RobvanGastel / dinov2-finetune

Testing adaptation of the DINOv2 encoder for vision tasks with Low-Rank Adaptation (LoRA)
MIT License
82 stars 9 forks source link

Provide an inference example #5

Open eypros opened 3 days ago

eypros commented 3 days ago

I am interested in utilizing your work for a project. So, the actual use include training to a custom dataset and using the model to infer masks afterwards. I couldn't find any direct information regarding the inference information.

My question is am I supposed to follow the original Dinov2 approach for inference or should I deduce the approach using the evaluation code you provide (inside the train pipeline that is)?

Can you provide a minimal, functional example for inference?

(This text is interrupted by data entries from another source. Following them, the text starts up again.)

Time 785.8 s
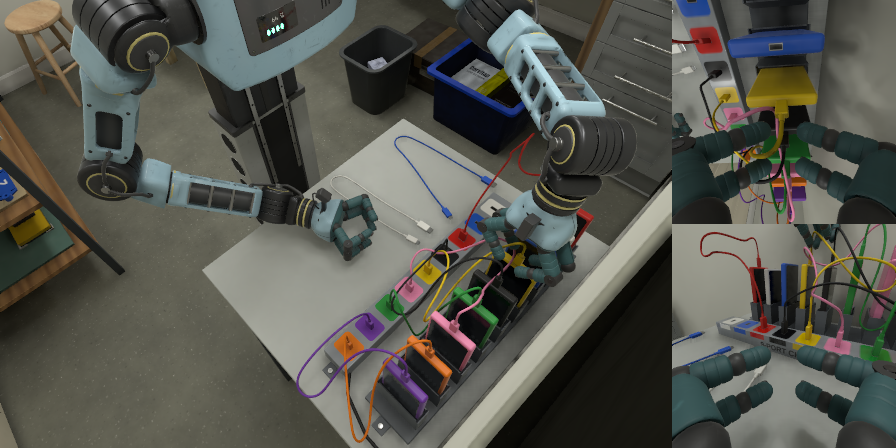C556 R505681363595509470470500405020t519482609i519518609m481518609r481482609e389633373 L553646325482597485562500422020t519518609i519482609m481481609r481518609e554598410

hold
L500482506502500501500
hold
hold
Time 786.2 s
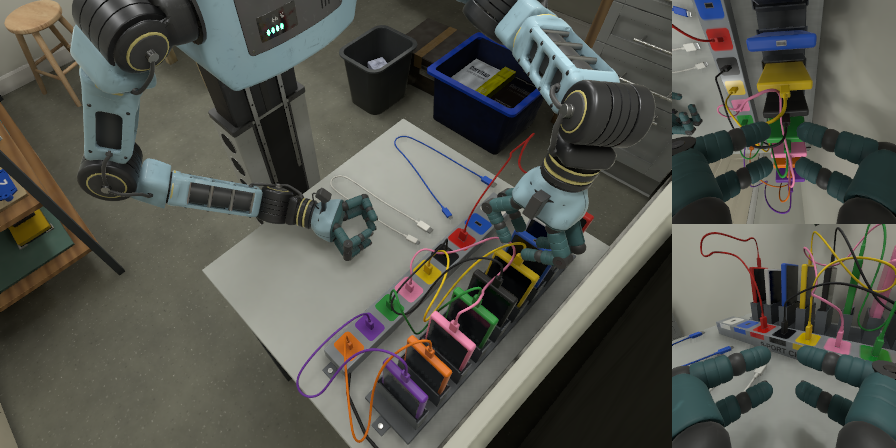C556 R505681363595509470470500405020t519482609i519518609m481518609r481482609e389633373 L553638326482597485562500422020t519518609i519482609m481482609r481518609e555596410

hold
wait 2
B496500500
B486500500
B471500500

RobvanGastel commented 2 days ago

Hi!

When you look for inference do you refer to using the fine-tuned decoders (+ LoRA) on Pascal VOC and ADE20k using the ViT-L DINOv2 weights? In explanation.ipynb in the root of the project I have some examples of how to use this combination. For example,

import torch
from dino_finetune import DINOV2EncoderLoRA

encoder = torch.hub.load(repo_or_dir="facebookresearch/dinov2", model=f"dinov2_vitl14_reg").cuda()
dino_lora = DINOV2EncoderLoRA(
    encoder=encoder,
    r=3, # These are the same settings used in training
    emb_dim=1024, # The large ViT embedding dim
    img_dim=(308, 308), # For ease of use rescaling to a valid patch dimension 
    n_classes=21, # Number of classes in pascal VOC
    use_lora=True,
).cuda()

dino_lora.load_parameters("output/base_voc_lora.pt")
dino_lora.eval()

logits = dino_lora(torch.randn(1, 3, 308, 308).cuda().float())
y_hat = torch.argmax(torch.sigmoid(logits), dim=1)
y_hat.shape # (1, 308, 308)